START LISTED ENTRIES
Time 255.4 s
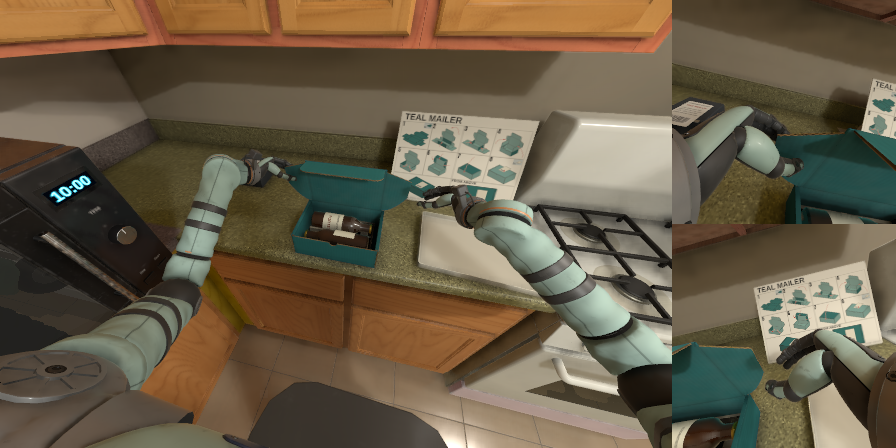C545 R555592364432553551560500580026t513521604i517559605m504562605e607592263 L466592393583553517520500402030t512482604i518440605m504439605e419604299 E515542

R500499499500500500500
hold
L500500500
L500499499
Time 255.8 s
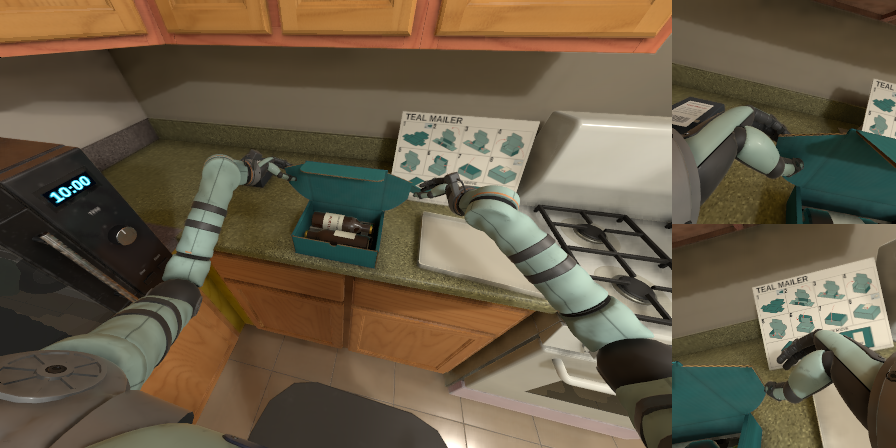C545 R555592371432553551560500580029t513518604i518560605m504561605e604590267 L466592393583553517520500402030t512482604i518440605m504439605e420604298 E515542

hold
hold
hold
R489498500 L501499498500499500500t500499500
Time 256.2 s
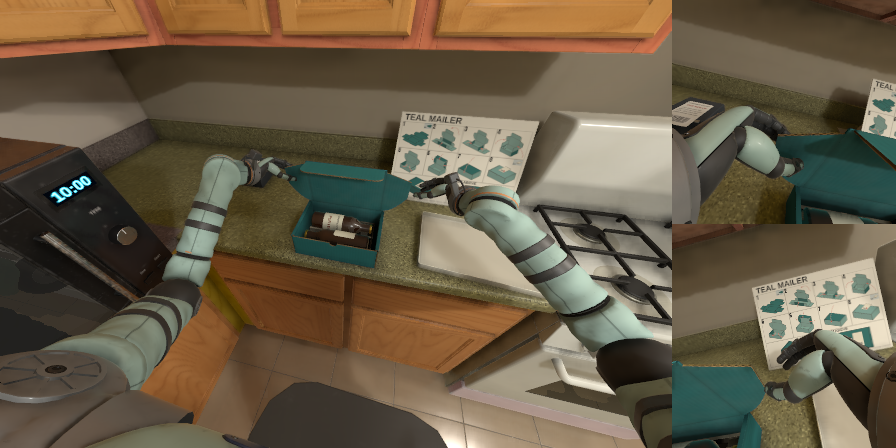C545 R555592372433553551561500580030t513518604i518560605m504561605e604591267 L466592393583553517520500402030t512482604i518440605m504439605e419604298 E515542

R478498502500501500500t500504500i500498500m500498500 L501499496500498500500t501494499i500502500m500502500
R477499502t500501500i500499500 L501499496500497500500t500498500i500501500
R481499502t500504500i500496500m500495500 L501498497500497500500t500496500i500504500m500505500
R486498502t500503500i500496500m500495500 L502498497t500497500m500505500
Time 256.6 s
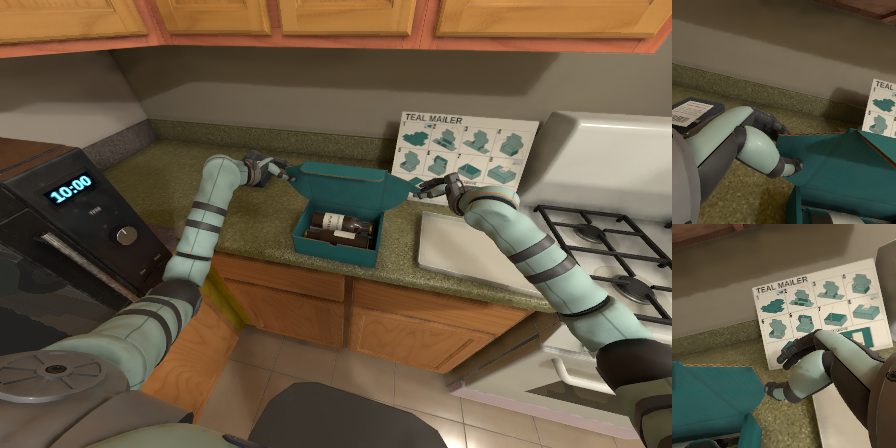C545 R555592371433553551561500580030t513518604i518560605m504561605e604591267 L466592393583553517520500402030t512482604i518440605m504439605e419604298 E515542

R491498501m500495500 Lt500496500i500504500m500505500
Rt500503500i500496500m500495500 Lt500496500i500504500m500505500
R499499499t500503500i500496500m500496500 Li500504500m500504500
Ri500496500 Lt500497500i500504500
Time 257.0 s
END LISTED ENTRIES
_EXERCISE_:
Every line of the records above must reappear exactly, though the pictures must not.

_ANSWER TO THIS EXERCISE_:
Time 255.4 s
C545 R555592364432553551560500580026t513521604i517559605m504562605e607592263 L466592393583553517520500402030t512482604i518440605m504439605e419604299 E515542

R500499499500500500500
hold
L500500500
L500499499
Time 255.8 s
C545 R555592371432553551560500580029t513518604i518560605m504561605e604590267 L466592393583553517520500402030t512482604i518440605m504439605e420604298 E515542

hold
hold
hold
R489498500 L501499498500499500500t500499500
Time 256.2 s
C545 R555592372433553551561500580030t513518604i518560605m504561605e604591267 L466592393583553517520500402030t512482604i518440605m504439605e419604298 E515542

R478498502500501500500t500504500i500498500m500498500 L501499496500498500500t501494499i500502500m500502500
R477499502t500501500i500499500 L501499496500497500500t500498500i500501500
R481499502t500504500i500496500m500495500 L501498497500497500500t500496500i500504500m500505500
R486498502t500503500i500496500m500495500 L502498497t500497500m500505500
Time 256.6 s
C545 R555592371433553551561500580030t513518604i518560605m504561605e604591267 L466592393583553517520500402030t512482604i518440605m504439605e419604298 E515542

R491498501m500495500 Lt500496500i500504500m500505500
Rt500503500i500496500m500495500 Lt500496500i500504500m500505500
R499499499t500503500i500496500m500496500 Li500504500m500504500
Ri500496500 Lt500497500i500504500
Time 257.0 s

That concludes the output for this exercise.